Hij vertelt: “Voor mij is het toepassen van de NLCS dan ook een no-brainer. Enerzijds omdat het hebben van een uniforme tekenstandaard je werk veel efficiënter maakt. Je bouwt je tekeningen razendsnel op en je hebt nauwelijks nog onduidelijkheden in je communicatie met opdrachtgevers. Daardoor kun je al je creativiteit en energie in je ontwerp stoppen, in plaats van in randzaken. Anderzijds wil ik vooroplopen in de dingen die ik doe.”
Geen begrenzingen
Werken met de NLCS stelt je wel voor de vraag: welke software ga ik gebruiken? Dat was voor Bekkink al snel een uitgemaakte zaak. “Goede spullen zijn cruciaal voor mijn werk als ontwerper. Bij mijn start als zzp’er heb ik wel rondgekeken welke mogelijkheden er waren, maar ik kwam al vrij snel uit bij de AEC Collection in combinatie met InfraCAD en InfraCAD Map. Er wordt wel eens zwaar over de NLCS gedacht, maar met InfraCAD kun je de tekenstandaard gemakkelijk in je werkprocessen implementeren, intuïtief bijna. Ja, dat kost een paar centen, maar die verdien je makkelijk terug met de tijdwinst die het oplevert. Bovendien kan ik met de combinatie van de NLCS en InfraCAD voldoen aan de verwachtingen van mijn opdrachtgevers. Het laatste wat me mag gebeuren, is dat mijn software me in mijn ondernemerschap begrenst.”
Meebewegen met de markt
Maatvoering en toezicht houden: dat zijn de twee belangrijkste specialisaties van Ad Schenkel. Al sinds 2002 werkt de meetkundige uit Blauwestad (Groningen) voor een keur aan opdrachtgevers in de civiele sector. Daarnaast leidde hij tal van (aankomende) professionals op bij het ROC in Utrecht en het SOMA. En 3D-modellen maken ten behoeve van machinebesturing doet hij ook als het even kan. De grote gemene deler bij al dat werk: vrijheid.

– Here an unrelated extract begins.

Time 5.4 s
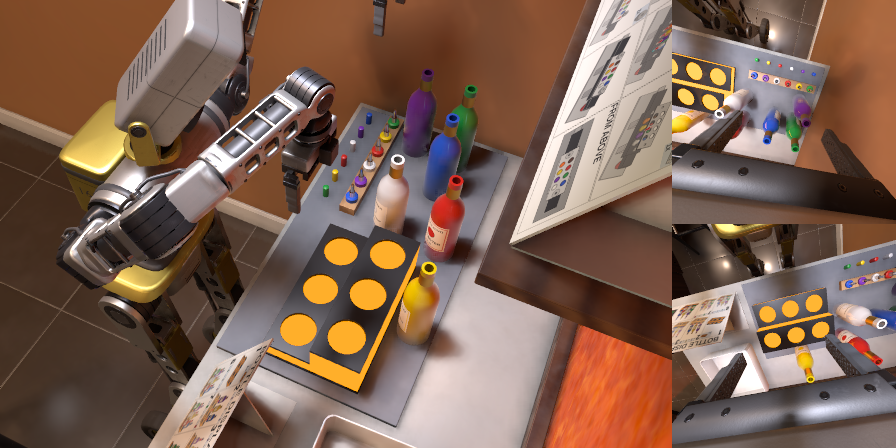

“Ik ben zzp’er geworden omdat ik de vrijheid wil hebben om mijn eigen keuzes te maken. Dat geldt voor het werk dat ik aanneem, maar ook voor de manier waarop ik dat uitvoer. Daarbij wil ik zoveel mogelijk in eigen hand hebben, de dingen goed voor elkaar hebben en kunnen meebewegen met de markt. Dan is de NLCS eigenlijk een logisch gevolg. Die biedt me gemak, een grotere productiviteit en werkplezier. Mijn opdrachtgevers? Die vragen er zelden om. Maar ze zijn wel blij met de kwaliteit van mijn werk en de snelheid waarmee ik dat oplever. Dus ze profiteren wel degelijk van mijn keuze voor de NLCS. Professionaliteit vraagt wat mij betreft dan ook om de NLCS.”
Niet aanrommelen
Over de kosten die de bijbehorende software met zich meebrengt is Schenkel duidelijk: “Dat doet elk jaar één keer pijn. Maar goede software mag wat kosten, net als meetapparatuur. Of ik het terugverdien? Het ene jaar wel, het andere jaar niet; daarvoor ontwerp ik misschien niet genoeg. Maar ik heb wel de zekerheid dat ik altijd de middelen heb om aan de vraag van de klant te voldoen. Natuurlijk, je kunt best zonder. Of gratis software gebruiken. Maar zo wil ik niet ondernemen. Je bent toch voor jezelf begonnen om iets te bereiken? Dan moet je niet gaan aanrommelen.”
Ariën Out werkt sinds 2010 als zzp’er. De landmeter uit Westwoud (Noord-Holland) zit veel op infraprojecten, maar voelt zich ook thuis in de utiliteit, de betonbouw en de onderwaterwereld. Zo’n zestig procent van zijn werk bestaat uit maatvoering, de overige veertig procent uit ontwerpen. De belangrijkste reden waarom hij zzp’er is geworden? Hij is eigenwijs, op de gezonde manier welteverstaan.
“Laat ik het zo zeggen: ik kan er moeilijk tegen als mensen moeilijk doen. De NLCS is daarvan een goed voorbeeld. Vroeger tekende iedereen op zijn eigen manier. Waardeloos, al die verschillende stijlen, wat een hoop tijd kostte dat. En wat leverde het veel onduidelijkheid op. Daarom ben ik al in 2013 met de NLCS gaan werken. Je tekent er sneller mee, wisselt efficiënt bestanden uit en hoeft niet meer eindeloos te interpreteren. Ik snap werkelijk niet waarom je níet met de NLCS zou werken.”
Leuker werk
Een veelgehoord argument onder zzp’ers die niet alleen ontwerpen is dat zij de NLCS – en de bijbehorende software – niet dagelijks nodig hebben. Zonde van de tijd en energie, zo redeneren zij. Out denkt precies andersom: “Júist als je er niet dagelijks mee werkt, profiteer je van die uniformiteit.
En InfraCAD maakt het je zo gemakkelijk dat je het in no-time in de vingers hebt. Dan is die NLCS ook helemaal zo ingewikkeld niet als sommigen denken. Zelf het wiel uitvinden is veel lastiger. Bovendien is de software heel flexibel. Als landmeter kom ik veel bijzonderheden tegen; die kan ik probleemloos integreren. En als je het even niet weet, heeft CAD Accent |Arkance een servicedesk die je verder helpt. Neem van mij aan: je werk wordt er veel leuker door.”